Experiments require MySQL 5.6. The code does not have any version specific features and should work on all version after 5.6 too.

Below are the dataset files. These scripts assume that there is no database with the name graph, qa, ssb and tpch. To import the database, use the following command replace <filename> with graph, qa, ssb and tpch.

mysql -u <username> -p < <filename>.sql

1. https://www.dropbox.com/s/7mb6snalnxndlxp/graph.sql?dl=0
2. https://www.dropbox.com/s/aqop2af4i39pe1w/qa.sql?dl=0
3. https://www.dropbox.com/s/y609n91exdishyf/ssb.sql?dl=0
4. https://www.dropbox.com/s/kdk4iq9kngu5cr2/tpch.sql?dl=0

Alternatively, you could also run the db.sh file in the root folder.

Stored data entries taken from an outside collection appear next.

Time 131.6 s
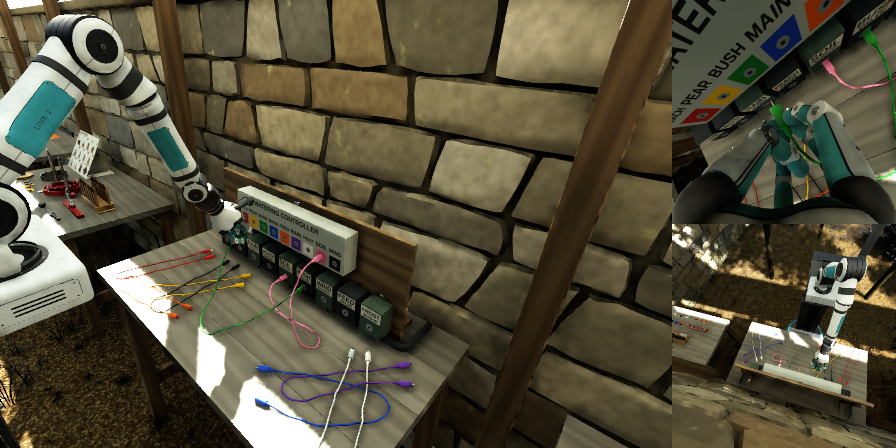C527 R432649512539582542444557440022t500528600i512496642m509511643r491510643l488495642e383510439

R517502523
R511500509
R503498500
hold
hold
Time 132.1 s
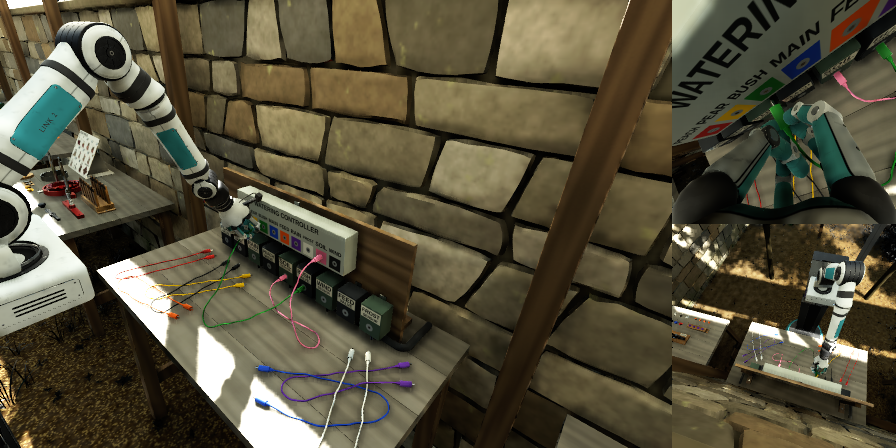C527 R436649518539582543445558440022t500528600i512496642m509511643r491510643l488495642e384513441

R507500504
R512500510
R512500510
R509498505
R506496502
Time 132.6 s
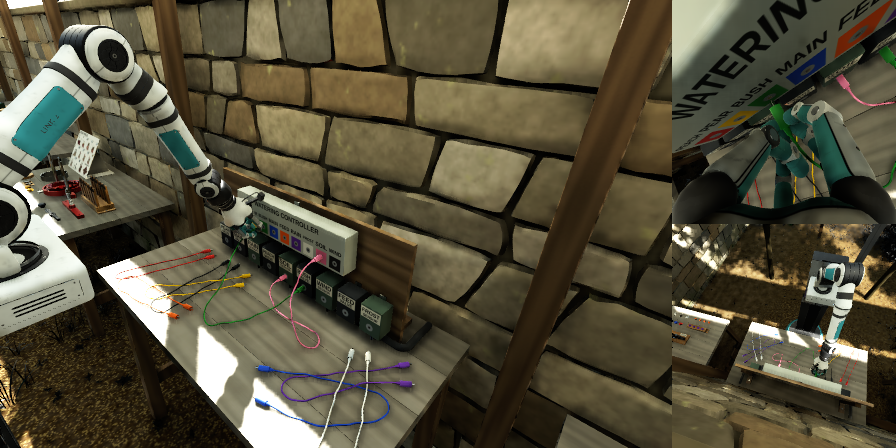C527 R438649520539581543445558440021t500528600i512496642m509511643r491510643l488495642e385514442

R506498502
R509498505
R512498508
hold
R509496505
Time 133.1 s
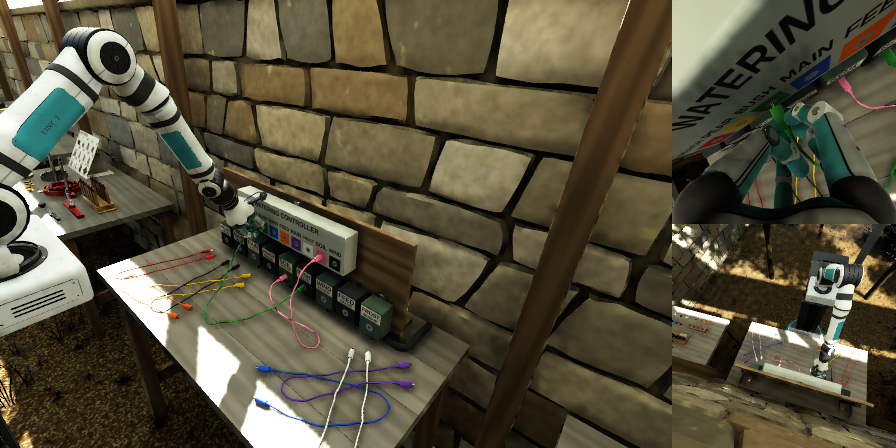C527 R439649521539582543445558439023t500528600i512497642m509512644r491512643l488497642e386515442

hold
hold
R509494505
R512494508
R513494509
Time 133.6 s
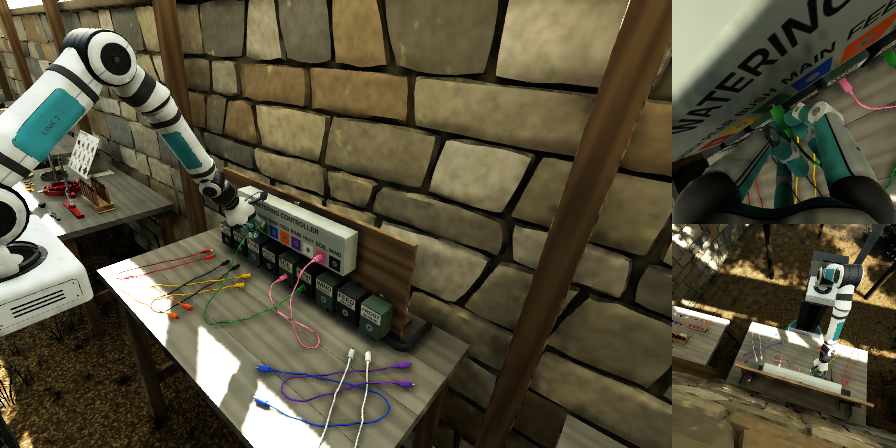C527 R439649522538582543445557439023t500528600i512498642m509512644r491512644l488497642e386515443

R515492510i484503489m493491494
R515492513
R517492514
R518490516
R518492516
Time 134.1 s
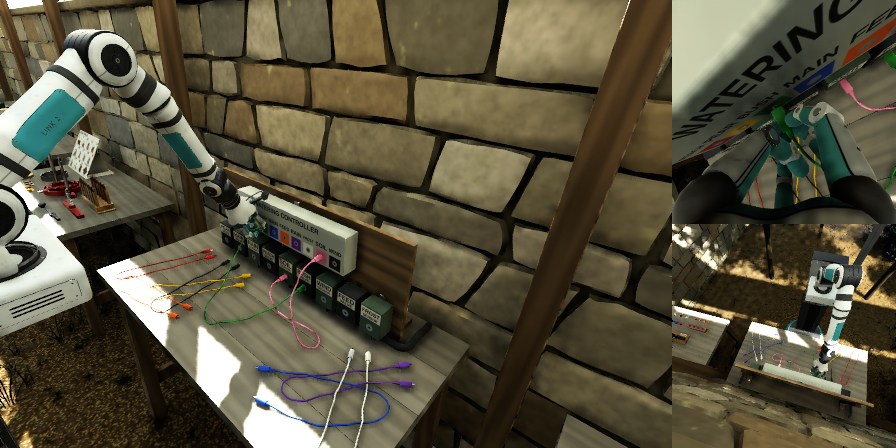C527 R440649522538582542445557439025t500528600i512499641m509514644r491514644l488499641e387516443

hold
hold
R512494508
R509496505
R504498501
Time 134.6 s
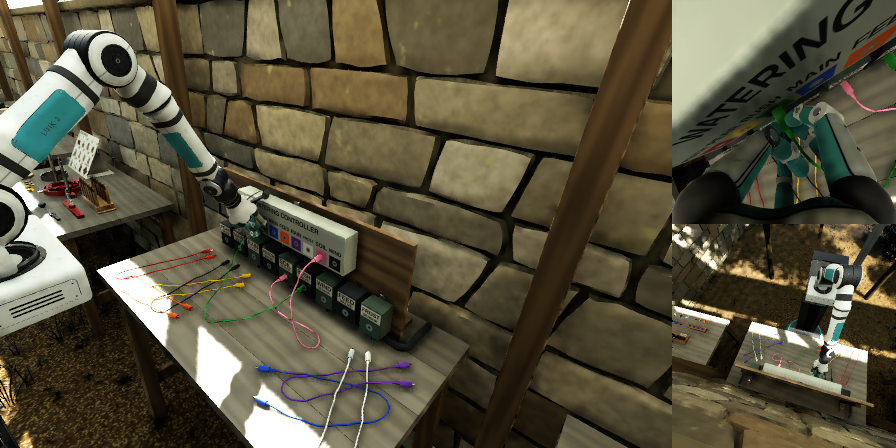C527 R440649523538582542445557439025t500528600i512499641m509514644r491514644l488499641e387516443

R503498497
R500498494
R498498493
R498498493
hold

If pass is your MySQL password, you can execute the command sudo ./db.sh pass to download the files and set up the database.

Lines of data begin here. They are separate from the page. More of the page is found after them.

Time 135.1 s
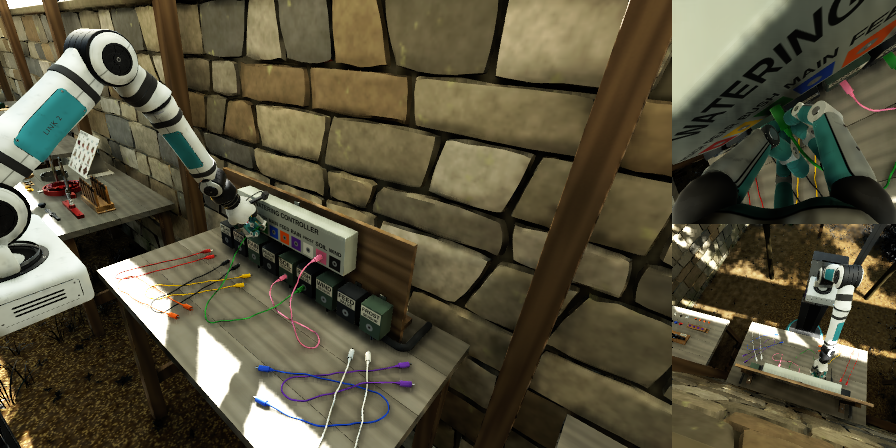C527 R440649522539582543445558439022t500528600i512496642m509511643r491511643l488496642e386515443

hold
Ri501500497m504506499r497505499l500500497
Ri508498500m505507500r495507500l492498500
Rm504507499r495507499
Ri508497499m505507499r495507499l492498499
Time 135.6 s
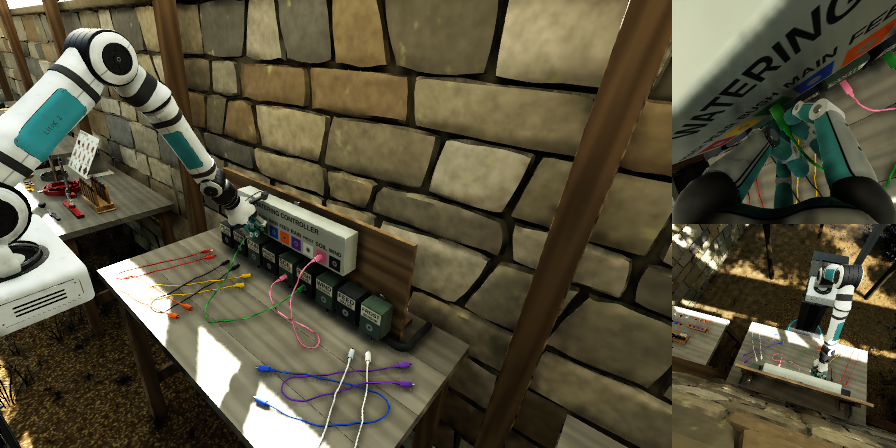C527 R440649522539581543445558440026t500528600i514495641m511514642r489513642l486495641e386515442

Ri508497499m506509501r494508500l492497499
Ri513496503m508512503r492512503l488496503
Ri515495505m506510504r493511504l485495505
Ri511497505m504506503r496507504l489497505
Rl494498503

All experiments were performed on 16GB machine installed with OS X 10.10.5. There are no special hardware requirements and results should be easily reproducable on any standard machine.

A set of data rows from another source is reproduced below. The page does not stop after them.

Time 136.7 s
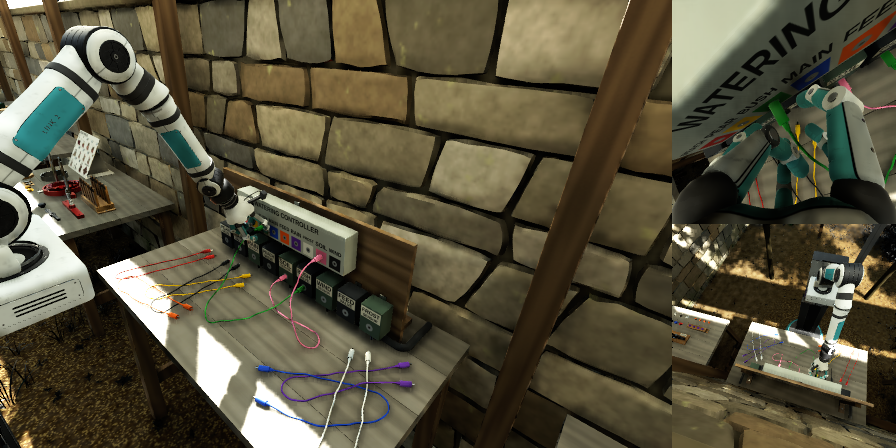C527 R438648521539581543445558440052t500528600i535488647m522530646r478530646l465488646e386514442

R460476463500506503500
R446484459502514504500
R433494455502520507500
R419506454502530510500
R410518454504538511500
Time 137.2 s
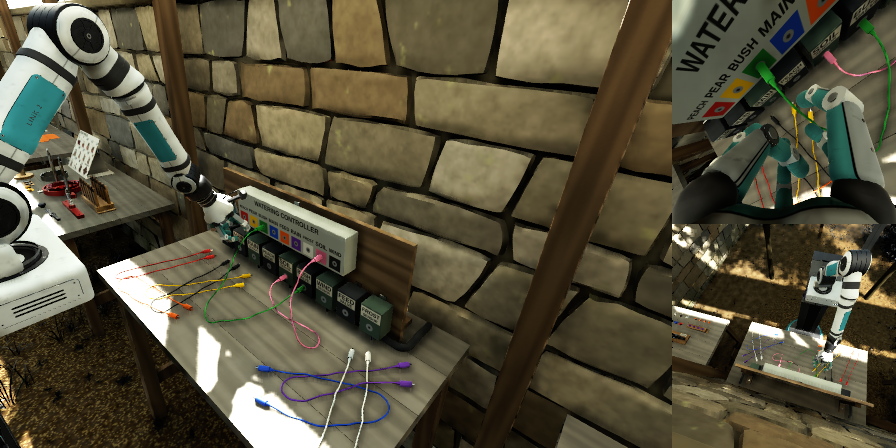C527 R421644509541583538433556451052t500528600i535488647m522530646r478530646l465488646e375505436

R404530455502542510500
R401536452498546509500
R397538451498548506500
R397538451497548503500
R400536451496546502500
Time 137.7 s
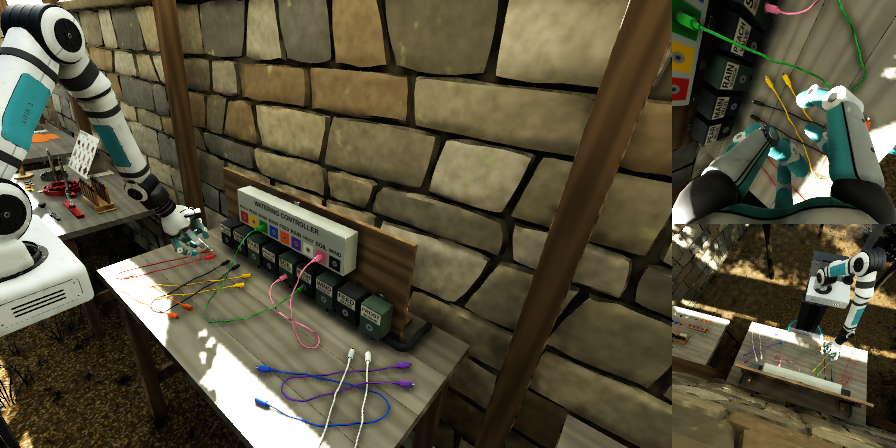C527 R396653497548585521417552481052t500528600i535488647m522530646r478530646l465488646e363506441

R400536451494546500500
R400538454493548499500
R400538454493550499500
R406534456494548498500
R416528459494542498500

• Execute the database scripts. Once the scripts are executed, you should see 4 databases in MySQL.
• Checkout the code from GitHub to a folder on the machine.
• Install Anaconda as explained here
• We will replicate the python code environment using conda's virtual environment. Execute the following command from the top level of the directory so that environment.yml is present. This will create a private virtual python 2.7 based anaconda environment with all dependencies loaded

conda env create -f environment.yml

• Navigate to the SIGMOD17Reproducibility directory in terminal.
• Activate the environment by using the command source activate sigmodduplicate.
• Install mysql-python using the command pip install mysql-python.
• Update constants/db.py file with the username and password for the database. Set up is now complete.

Below is the complete set of experiments to reproduce results in the paper. An overarching note is to keep in mind that there will be some amount of variability in the results (time taken or price assigned to queries) due to sampling of query parameters, data sampled or both. However, these variations are minor and never close to an order of magnitude. Thus, the important thing is to observe the trend in the graphs which should be close to the results in the paper.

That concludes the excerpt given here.